精神疾患者たちの「ココロの詩」が教えてくれる「詩作」の可能性

 

そこであらためて、「詩を書く」という作業に希望を見出している。この企画の当初、いくつかの福祉施設から精神疾患者や知的障がい・学習障がいの方への「詩の書き方」のレクチャーをお願いされ、私が話したのは「思いを書いて、願いを繰り返す」ことから始めるというシンプルなやりかただった。
今、この瞬間感じたこと、思ったことをそのまま文字にしてみる、その結果、なりたい自分やこうあってほしい現実を文字に「描き、繰り返す」との説明である。

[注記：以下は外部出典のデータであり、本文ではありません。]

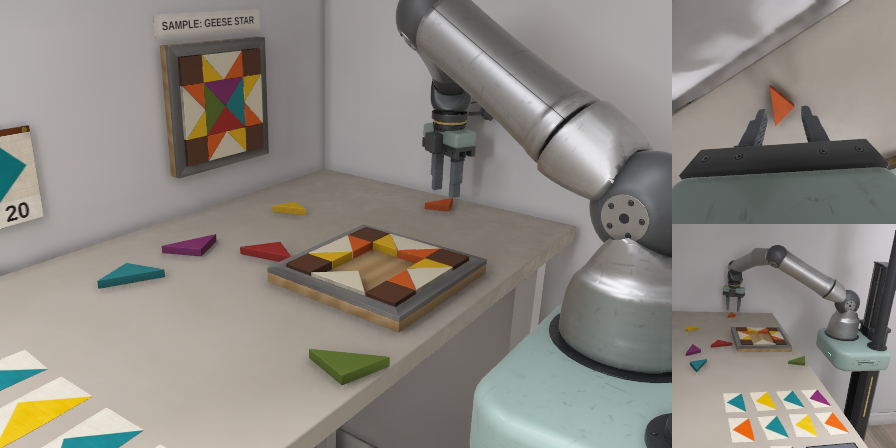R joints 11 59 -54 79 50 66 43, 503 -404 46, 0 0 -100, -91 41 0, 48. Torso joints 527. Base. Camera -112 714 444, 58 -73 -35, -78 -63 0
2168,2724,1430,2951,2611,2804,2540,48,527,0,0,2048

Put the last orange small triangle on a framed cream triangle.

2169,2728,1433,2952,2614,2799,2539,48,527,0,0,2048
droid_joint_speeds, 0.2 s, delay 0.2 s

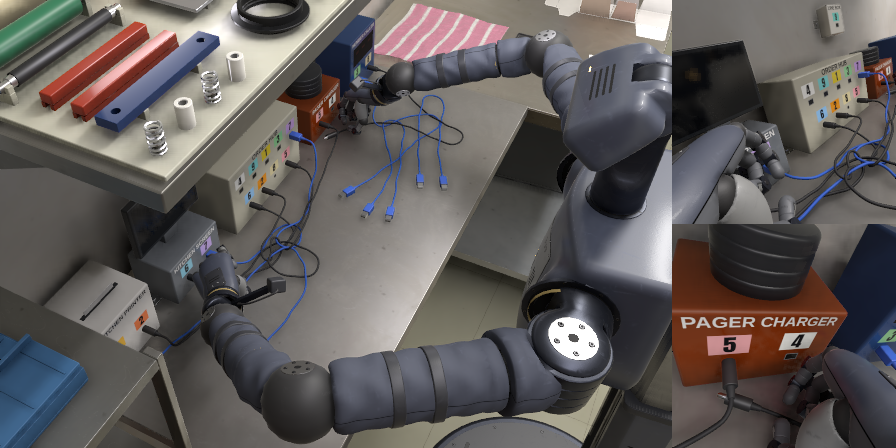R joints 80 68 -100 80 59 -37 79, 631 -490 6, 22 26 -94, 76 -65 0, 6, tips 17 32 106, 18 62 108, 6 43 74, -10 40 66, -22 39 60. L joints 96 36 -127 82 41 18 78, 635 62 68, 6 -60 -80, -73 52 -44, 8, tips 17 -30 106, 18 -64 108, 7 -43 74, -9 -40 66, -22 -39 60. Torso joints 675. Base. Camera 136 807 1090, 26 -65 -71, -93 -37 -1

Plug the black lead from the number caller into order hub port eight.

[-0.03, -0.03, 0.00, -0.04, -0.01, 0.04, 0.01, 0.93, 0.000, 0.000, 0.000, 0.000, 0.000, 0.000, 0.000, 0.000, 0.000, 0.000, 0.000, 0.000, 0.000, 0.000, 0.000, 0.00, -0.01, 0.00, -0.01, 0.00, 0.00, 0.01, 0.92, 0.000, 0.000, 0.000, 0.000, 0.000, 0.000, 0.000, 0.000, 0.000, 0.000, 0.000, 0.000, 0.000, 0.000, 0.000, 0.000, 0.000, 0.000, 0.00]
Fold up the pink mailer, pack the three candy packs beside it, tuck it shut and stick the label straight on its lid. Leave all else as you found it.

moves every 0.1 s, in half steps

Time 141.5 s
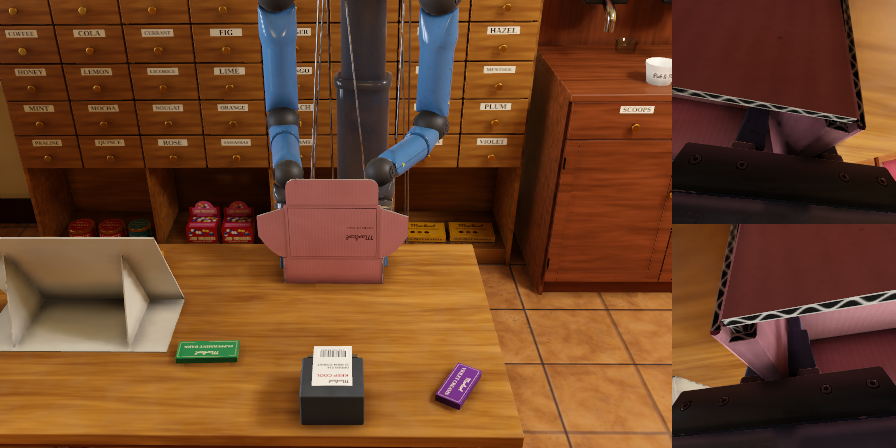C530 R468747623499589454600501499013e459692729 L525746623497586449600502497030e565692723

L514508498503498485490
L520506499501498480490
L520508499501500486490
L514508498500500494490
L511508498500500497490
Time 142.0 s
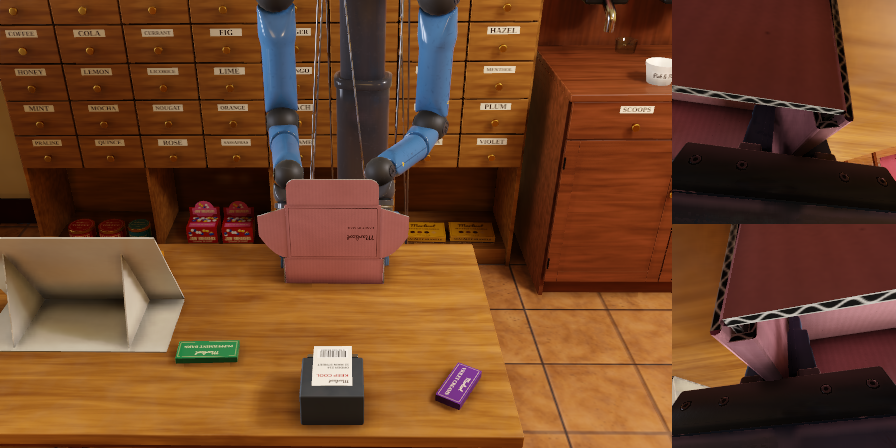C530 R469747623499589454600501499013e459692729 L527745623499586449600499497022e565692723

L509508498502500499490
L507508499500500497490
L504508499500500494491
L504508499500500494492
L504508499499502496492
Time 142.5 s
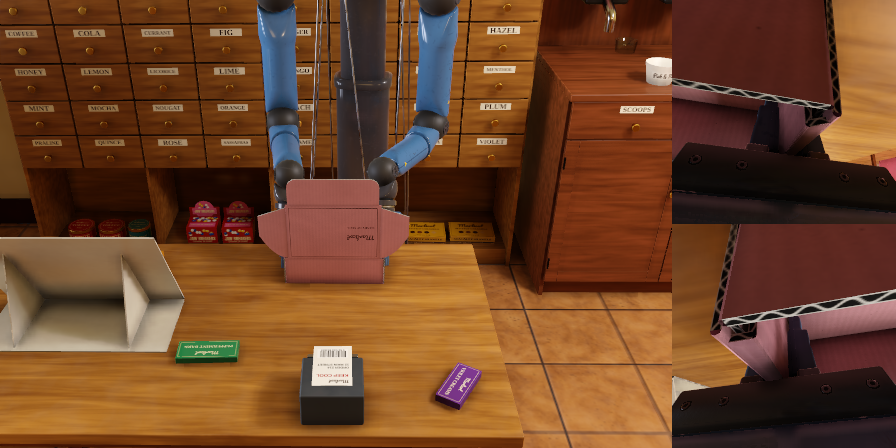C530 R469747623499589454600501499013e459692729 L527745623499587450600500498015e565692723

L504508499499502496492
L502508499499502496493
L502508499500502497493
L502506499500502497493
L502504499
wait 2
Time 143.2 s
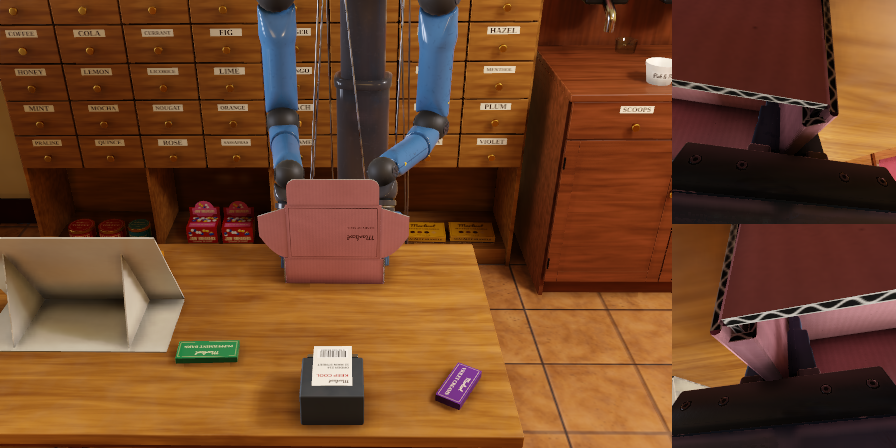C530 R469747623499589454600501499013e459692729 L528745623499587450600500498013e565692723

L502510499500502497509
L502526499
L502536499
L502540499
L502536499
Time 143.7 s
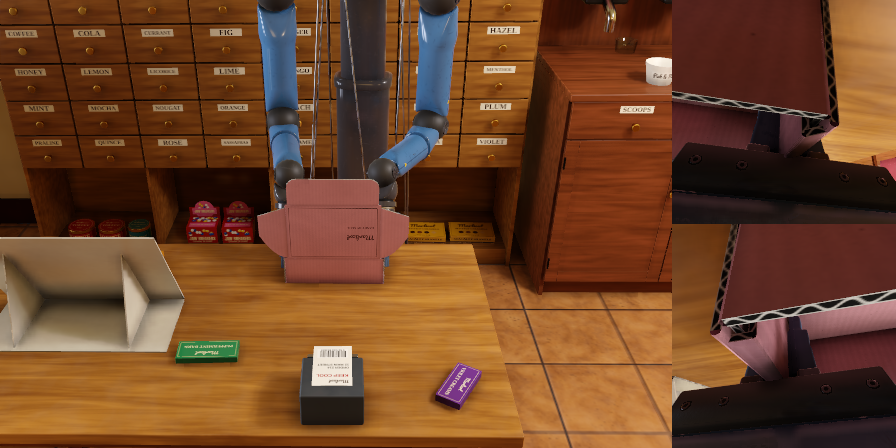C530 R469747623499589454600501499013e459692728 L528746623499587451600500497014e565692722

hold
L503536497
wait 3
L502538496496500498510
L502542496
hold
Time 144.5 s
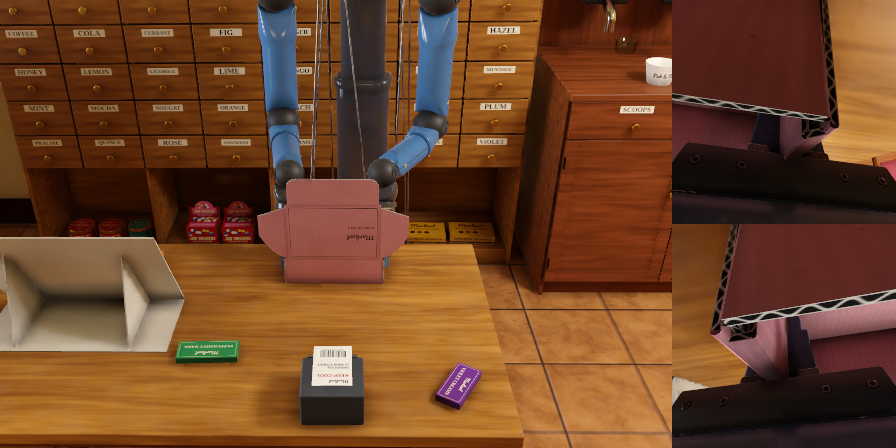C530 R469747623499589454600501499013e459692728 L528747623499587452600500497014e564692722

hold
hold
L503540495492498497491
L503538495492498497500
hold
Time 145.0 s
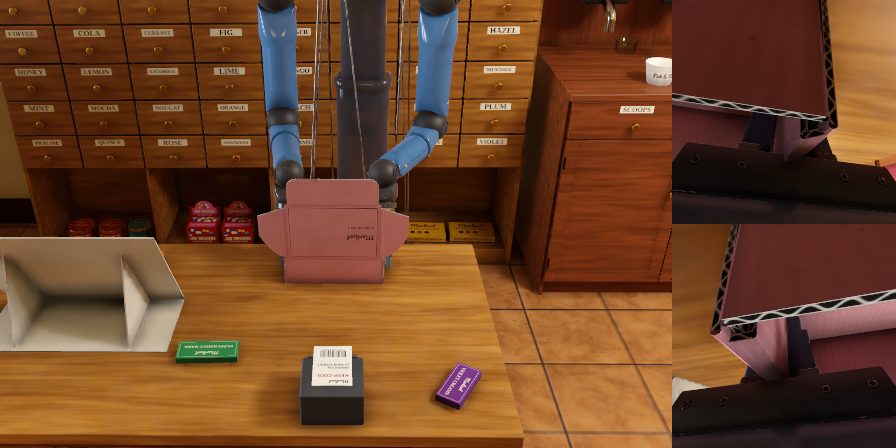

朝起きて感じたことをつらつらと連ねて、昼間になって今の願いとして「ごはん食べたい」「ごはん食べたい」「ごはん食べたい」と綴るだけでも、素晴らしい作品になるから面白い。一歩踏み込めば「カレーが食べたい」も出てくるから、そうなれば味わいのある作品に仕上がってくる。
言葉を素直に描けることは、場の安心感が必然だから、自由に表現できることはすなわちストレスがないこと、その福祉施設の雰囲気も重要だ。だから、この作業には、さまざまな疾患や生きづらさを抱えながらも、発言や表現が自由であることが、よい作品を生み出す前提としてある。

1950年~60年代に米国で活躍した大詩人たちはニューヨーク派、ブラック・マウンテン派、ビート・ジェネレーションと呼ばれ、新しい言葉のリズムとその可能性を提示したが、それも言葉を自由に操ってよい環境があってこそで、半世紀を経た日本で感じるのは、精神疾患をはじめとする人たちの生きづらさの視点からの新しい言葉の連なりは、本来持つべき詩としての機能の中でまだまだ発揮できるものだと信じている。
それには「自由に思いを綴れる環境」が必要だ。この場を社会にどのように作っていくのか、これは社会の課題である。